Why do we spend so much time hiding who we truly are? Why do we feel obligated to do this? Who are we protecting from our real feelings? When we split into small groups, all the women tend to break into sub-groups: one for general life issues, one for issues of abuse. Today we didn't really have enough to break apart, so we stayed together and for the first time I felt an absolute sense of security. Every week we come together and talk about our individual journeys with abuse, addictions, etc. There is no pretending that everything is happy behind our smiles. We all know otherwise. And for the first time I realized that I am safe with these women. I don't have to always have a smile on my face, or reply "good" when someone asks me how I am. I can take off my smile for a couple of hours a week and feel safe that no matter how I feel, I will be supported and loved.

Not everyone is given the amazing gift that I am just now realizing I have received. So the next time you put a smile on your face, I hope it is because you are truly happy, not masking your pain.

Unconscious Mind

My uncons.cious mind has been working overtime lately. With the business year starting to ramp up, my freedom to process whenever I want has been taken. I hardly ever sit down and really work through things with the exception of Tuesday nights when I am in session. As a result of this, my unconscious mind is taking on the extra weight and is producing nightmares that I have been having a hard time coping with.

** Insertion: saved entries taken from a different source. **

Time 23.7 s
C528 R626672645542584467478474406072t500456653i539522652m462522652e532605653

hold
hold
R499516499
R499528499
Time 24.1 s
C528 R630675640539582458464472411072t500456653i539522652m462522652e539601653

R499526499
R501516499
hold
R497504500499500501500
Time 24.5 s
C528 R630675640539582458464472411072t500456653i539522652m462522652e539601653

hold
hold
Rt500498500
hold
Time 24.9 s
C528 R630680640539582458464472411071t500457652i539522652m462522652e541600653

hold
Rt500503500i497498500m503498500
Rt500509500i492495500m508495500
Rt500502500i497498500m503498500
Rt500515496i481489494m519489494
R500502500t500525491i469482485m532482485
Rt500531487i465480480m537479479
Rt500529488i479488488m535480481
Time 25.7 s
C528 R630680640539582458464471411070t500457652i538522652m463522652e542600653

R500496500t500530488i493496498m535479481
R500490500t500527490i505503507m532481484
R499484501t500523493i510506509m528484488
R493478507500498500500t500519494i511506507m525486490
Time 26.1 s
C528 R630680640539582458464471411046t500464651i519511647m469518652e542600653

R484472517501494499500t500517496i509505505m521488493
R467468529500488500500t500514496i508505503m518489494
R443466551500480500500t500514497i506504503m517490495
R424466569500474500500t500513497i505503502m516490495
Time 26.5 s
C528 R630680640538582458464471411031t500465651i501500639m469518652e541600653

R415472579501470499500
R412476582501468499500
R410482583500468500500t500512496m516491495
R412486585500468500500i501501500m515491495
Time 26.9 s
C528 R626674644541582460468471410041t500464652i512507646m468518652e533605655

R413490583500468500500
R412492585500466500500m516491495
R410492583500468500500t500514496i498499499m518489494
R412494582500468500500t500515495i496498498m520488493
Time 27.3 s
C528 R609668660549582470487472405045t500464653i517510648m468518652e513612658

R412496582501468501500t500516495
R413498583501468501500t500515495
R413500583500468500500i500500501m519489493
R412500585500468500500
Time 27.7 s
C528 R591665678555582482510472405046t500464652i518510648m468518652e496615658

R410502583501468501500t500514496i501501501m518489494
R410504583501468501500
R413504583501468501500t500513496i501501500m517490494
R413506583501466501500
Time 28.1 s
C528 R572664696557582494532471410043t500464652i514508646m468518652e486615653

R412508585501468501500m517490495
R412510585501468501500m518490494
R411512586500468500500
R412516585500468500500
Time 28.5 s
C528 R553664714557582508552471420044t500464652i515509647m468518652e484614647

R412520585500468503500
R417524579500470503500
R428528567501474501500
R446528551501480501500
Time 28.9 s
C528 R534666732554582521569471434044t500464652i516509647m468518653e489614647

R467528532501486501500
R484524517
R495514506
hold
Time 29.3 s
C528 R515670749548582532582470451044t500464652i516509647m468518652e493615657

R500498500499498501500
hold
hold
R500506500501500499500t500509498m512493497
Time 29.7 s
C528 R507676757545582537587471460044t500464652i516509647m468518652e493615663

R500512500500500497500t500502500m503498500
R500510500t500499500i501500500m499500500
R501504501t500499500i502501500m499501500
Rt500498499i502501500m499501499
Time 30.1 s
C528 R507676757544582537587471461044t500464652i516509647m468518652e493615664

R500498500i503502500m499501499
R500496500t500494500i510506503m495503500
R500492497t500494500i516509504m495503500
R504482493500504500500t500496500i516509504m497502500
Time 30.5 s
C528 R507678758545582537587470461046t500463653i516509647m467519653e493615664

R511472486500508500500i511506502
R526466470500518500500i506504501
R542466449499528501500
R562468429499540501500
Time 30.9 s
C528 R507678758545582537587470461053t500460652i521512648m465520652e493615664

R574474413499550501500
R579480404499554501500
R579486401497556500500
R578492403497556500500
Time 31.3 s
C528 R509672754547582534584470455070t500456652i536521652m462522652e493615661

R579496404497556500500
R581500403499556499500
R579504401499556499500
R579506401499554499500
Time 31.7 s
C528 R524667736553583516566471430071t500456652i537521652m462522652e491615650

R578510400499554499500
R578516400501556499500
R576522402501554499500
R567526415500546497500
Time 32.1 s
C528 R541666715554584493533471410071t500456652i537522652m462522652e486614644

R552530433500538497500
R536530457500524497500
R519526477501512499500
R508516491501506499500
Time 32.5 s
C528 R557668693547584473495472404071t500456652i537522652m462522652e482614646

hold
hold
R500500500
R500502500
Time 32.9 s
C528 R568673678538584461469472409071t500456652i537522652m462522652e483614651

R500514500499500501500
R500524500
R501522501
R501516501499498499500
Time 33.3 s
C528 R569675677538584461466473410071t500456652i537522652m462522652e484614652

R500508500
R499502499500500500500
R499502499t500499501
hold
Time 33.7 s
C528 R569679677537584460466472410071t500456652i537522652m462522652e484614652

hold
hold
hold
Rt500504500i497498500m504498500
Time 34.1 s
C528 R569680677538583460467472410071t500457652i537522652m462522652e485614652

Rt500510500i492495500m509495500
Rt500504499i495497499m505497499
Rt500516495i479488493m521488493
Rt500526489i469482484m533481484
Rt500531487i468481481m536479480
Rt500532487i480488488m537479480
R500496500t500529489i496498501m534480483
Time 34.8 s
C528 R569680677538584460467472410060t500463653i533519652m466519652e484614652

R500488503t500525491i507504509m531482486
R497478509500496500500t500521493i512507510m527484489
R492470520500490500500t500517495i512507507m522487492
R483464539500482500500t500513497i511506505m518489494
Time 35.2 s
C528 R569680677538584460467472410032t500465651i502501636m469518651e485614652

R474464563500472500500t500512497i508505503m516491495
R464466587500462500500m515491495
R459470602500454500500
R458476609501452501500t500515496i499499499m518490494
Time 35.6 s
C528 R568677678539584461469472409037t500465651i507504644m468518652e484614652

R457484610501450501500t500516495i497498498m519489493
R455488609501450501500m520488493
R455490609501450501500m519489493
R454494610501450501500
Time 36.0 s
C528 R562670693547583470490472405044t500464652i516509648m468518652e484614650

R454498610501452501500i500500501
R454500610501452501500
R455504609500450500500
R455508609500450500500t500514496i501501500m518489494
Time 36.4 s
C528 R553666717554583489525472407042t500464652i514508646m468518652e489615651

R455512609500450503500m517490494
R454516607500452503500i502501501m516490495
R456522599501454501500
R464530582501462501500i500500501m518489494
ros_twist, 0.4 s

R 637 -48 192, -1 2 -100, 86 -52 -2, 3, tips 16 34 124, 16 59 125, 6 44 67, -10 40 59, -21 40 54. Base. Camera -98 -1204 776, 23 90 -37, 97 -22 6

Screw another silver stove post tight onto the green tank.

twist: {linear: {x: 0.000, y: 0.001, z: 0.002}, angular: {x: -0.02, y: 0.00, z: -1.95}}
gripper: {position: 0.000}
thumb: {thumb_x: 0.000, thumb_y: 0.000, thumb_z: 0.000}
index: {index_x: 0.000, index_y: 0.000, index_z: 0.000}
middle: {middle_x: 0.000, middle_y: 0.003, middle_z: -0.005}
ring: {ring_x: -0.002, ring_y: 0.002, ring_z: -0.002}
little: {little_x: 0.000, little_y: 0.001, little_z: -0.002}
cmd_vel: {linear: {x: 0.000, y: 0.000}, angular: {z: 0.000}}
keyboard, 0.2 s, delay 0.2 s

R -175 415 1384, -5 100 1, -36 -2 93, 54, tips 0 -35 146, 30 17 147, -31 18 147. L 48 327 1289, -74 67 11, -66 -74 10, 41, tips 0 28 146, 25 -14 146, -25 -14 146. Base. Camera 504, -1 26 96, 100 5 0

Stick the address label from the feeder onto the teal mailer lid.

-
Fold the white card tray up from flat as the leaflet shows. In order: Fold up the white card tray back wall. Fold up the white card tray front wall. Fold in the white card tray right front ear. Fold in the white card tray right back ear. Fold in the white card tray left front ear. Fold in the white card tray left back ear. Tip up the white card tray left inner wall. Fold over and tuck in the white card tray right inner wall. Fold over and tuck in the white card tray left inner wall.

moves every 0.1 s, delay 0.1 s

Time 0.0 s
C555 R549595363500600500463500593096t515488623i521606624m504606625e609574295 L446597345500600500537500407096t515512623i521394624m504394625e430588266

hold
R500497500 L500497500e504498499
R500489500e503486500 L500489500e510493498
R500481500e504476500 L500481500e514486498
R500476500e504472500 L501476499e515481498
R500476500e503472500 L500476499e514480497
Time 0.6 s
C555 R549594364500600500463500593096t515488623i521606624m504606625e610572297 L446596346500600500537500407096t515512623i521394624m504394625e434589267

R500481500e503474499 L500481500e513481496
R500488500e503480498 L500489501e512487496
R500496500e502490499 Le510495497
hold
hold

I didn't bring them up in session yesterday as I was afraid of talking about them. But when I got home I knew I needed to bring them to her attention so I didn't hide from it, so I e-mailed her and let her know just how bad they had been and the details of everything. I felt a little better knowing that I hadn't just tried to push them aside, but now I'm scared about having to talk about them. I went back and read my recap of one dream in particular and could feel myself trying to shut down just reading it. Talking about it is going to be much worse.